To those of you reading, I want to express how much I am in love with being a mother of two, and how grateful I am that Jarred and I were able to welcome another baby in to our family. Max is hands down the most amazing boy I’ve ever met in my entire life, and from the moment I heard his soft cry from behind the curtain in the operating room, I couldn’t imagine life without him. I want to hold this precious boy and never let him go. But, with that being said, having another child is also immensely difficult to find the balance you once had with your first born. Her life has been forever changed, and she didn’t even get a say so about it. My role in Sofia’s life has stayed the same, and my love for her has only grown, but my presence has certainly been altered. She’s forced to do things by herself that she once always did with me. She’s forced to spend most of her bath time by herself because Max needs to be put down for a nap. She’s forced to sleep in her own bedroom because four of us piled in to a bed is oftentimes too overwhelming for her little brother to sleep in. She’s made to sit with one of the leaders at playgroup during song time, because Mom is holding Max, who is fast asleep against her chest. She’s forced to share her parents, the one thing in her life she’s never had to share before. And she’s forced to have a mom who is currently on the sideline, being in awe of her from afar.

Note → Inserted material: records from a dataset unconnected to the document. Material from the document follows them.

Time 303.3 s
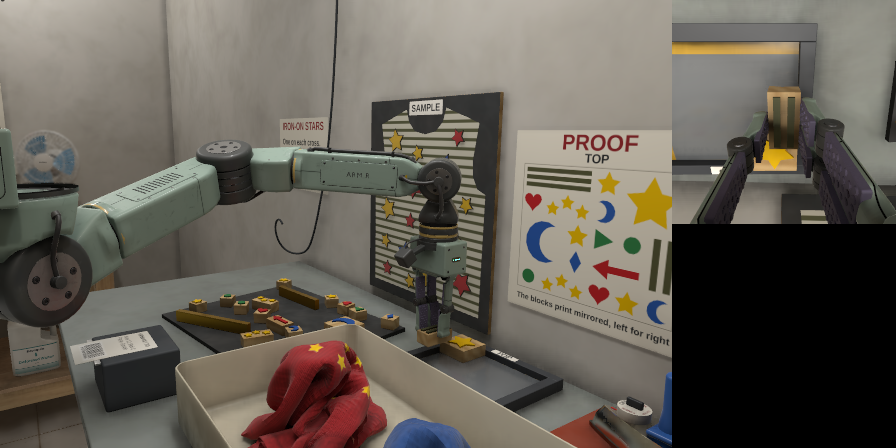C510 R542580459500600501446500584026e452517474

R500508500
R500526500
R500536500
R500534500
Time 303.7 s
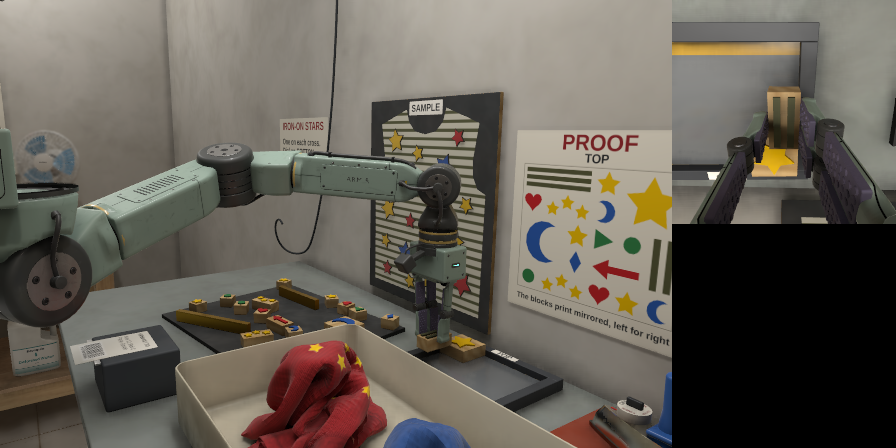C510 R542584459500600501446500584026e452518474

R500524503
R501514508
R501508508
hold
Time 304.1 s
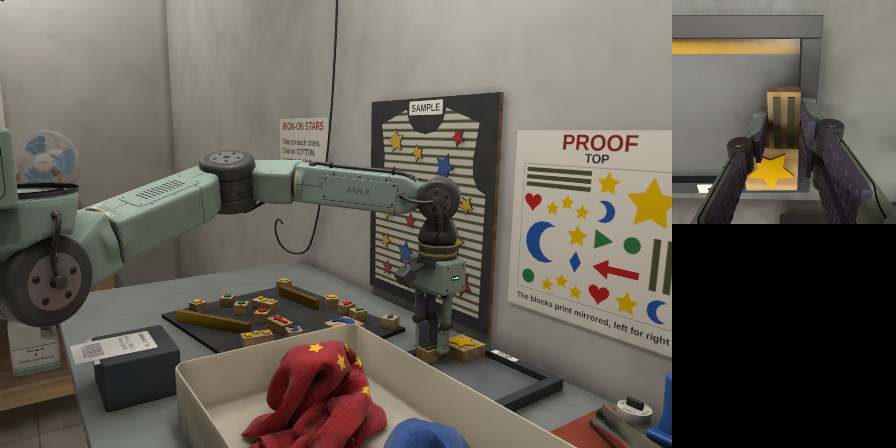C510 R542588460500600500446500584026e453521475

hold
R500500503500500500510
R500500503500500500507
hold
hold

This life on the side isn’t all encompassing, and it doesn’t happen during our entire day. But even the short few minutes that it does happen can break a mothers heart. I’m blessed to have a daughter who understands, to some degree, that her little brother just needs a little help more often than she does. I oftentimes find myself holding her beautiful face in my hands and telling her how much I love her and appreciate her, and how grateful Max will one day be for having her as a big sister. And in those moments, when we’re locked eye to eye, and I’m apologizing to her for forever changing her life, it hits me like a ton of bricks – being this temporary sideline mom has made me cherish and appreciate my child more than I ever thought I could. I get to watch my child grow in a way that I never thought possible. She’s only three years old, but the love she has for her brother is already unconditional. Instead of occasionally getting irritated with her for being too loud around her sleeping brother, I should be on the sideline cheering her on for playing so independently. Instead of worrying if she’s sharing or being polite to the kids around her, I should be on the sideline with a huge smile, watching her enjoy herself and be a child. Instead of crying over the fact that she’ll be starting school soon and stressing if she’s going to be upset that I get alone time with Max and not her, I should be on the sideline holding Max, and praising her for growing up and becoming this gorgeous, smart girl that I always knew she’d become. And I’ll probably be on the sideline of her classroom, peering in through the window like a creepy peeping Tom, unable to drive away from her school because I’m sobbing at how proud I am of her (and because I refuse to fully cut the cord).
Having another child was one of the greatest decisions my husband and I ever made. And being a sideline mom to Sofia isn’t going to last forever. It actually won’t last much longer at all. But instead of constantly beating myself up over it and feeling shamed about being a bad mom, I’m going to find a way to enjoy this small window of time just watching my daughter blossom into the beautiful girl that she is. A beautiful girl who may have conned me into letting her eat a piece of chocolate cake at 12 in the afternoon, but a beautiful girl nonetheless.